Fortunately for his tender, well-cultured self-esteem, he seems incapable of admitting he ever makes an error. Sure, he chose only the best and brightest. Still, it's uncanny, some say, how many of those presumed perfect persons are ultimately discovered to have deceived our innocent and well-meaning Chief Executive. They were slobs dressed in clever camouflage and not uncovered until well after their appointment. That the guilty party reportedly mentioned something untoward at a dinner party might even be forgotten among the smoke display and the glittering mirror accompanying the Chief's Backpedalling, which almost qualifies as genuinely inspiring. Such Chutzpah! Such Skill! Such an absolute lack of anything anyone could ever mistake for credibility! He thrives, though, on just this sort of display, for he believes his shady story even when, even if, nobody else in this universe ever did.

The successful Backpedaller ultimately displays their ability to deny, even when—especially when—nobody else in this universe or any other ever believes a word of the story.
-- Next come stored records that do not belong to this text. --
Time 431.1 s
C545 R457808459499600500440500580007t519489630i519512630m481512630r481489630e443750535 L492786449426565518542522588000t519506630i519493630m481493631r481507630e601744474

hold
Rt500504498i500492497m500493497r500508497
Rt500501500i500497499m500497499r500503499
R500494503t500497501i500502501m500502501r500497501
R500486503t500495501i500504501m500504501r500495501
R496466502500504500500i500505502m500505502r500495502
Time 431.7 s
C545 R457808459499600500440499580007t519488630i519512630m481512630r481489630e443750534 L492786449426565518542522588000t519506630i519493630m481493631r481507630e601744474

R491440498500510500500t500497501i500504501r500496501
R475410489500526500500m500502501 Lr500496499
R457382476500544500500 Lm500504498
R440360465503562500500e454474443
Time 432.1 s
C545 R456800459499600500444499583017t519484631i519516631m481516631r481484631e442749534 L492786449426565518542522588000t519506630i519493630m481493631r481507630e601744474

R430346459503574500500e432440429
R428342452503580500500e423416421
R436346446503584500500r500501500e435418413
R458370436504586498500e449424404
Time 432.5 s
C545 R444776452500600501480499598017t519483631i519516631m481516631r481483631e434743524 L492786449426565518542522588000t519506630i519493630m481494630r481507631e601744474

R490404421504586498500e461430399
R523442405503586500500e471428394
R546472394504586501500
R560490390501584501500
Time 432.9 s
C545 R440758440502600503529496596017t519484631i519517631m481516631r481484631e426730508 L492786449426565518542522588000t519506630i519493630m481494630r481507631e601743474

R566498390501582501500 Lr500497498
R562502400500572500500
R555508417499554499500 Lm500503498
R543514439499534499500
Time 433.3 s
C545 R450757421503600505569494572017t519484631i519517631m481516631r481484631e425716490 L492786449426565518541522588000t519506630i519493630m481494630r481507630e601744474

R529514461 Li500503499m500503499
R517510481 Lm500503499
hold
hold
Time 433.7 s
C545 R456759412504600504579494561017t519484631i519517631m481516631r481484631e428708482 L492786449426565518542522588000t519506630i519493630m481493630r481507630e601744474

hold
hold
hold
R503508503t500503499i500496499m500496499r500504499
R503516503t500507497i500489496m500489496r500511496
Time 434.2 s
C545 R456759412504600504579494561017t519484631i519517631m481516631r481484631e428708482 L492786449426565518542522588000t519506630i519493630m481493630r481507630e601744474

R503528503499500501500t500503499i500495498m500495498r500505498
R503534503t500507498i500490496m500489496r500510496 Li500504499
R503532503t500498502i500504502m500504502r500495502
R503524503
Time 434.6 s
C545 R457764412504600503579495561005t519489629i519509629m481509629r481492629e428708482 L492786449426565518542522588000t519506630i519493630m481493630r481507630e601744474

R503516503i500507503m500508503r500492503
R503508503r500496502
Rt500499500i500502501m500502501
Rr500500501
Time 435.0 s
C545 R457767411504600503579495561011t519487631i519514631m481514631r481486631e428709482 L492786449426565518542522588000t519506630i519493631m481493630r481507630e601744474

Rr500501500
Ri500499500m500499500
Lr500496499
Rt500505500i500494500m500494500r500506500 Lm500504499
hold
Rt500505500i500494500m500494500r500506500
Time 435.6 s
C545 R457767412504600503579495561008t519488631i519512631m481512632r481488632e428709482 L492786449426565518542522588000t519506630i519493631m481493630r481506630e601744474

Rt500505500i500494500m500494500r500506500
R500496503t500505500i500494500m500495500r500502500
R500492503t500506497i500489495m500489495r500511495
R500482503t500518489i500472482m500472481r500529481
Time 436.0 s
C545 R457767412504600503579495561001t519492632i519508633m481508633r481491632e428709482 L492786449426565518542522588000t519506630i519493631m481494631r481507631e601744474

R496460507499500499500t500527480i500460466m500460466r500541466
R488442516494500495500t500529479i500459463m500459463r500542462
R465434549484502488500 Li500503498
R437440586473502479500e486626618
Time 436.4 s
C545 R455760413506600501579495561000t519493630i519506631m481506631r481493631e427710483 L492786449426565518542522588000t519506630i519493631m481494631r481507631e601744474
They still declaim their story and even seem to find it inspiring. Their self-esteem, which might have otherwise taken a hit, emerges deepened and broadened from the experience. An almost beatific aura encircles our protagonist's head, and all's more than merely right with this world again. The world seems better for having misplaced truth and candid honesty for a few soul-satisfying seconds. If this world is a stage and we're all actors, the production we perform in must be a farce worthy of a better playwright than even Candide. Our play's cast seems filled with actors who firmly believe they are not acting, with a few even convinced that they are the playwrights of the lines they're reciting. But peering beside and perhaps even behind Backpedaling, we might glimpse some Divine Comedy unfolding there, where ignorance and self-deception inform those actors much better than even intelligence might. They exclusively hide behind only the lamest excuses. They insist that they had completed their homework before the dog ate it. They had cleaned the house just before a rogue localized dust storm undid all their effort. Most convincing to themselves if to nobody else, they truly never knew nothing, and certainly nothing for certain. Seriously, this is the first I've heard about this. If I had known in advance, I would never have allowed it to happen. Yadda yadda, spink, spank, spink!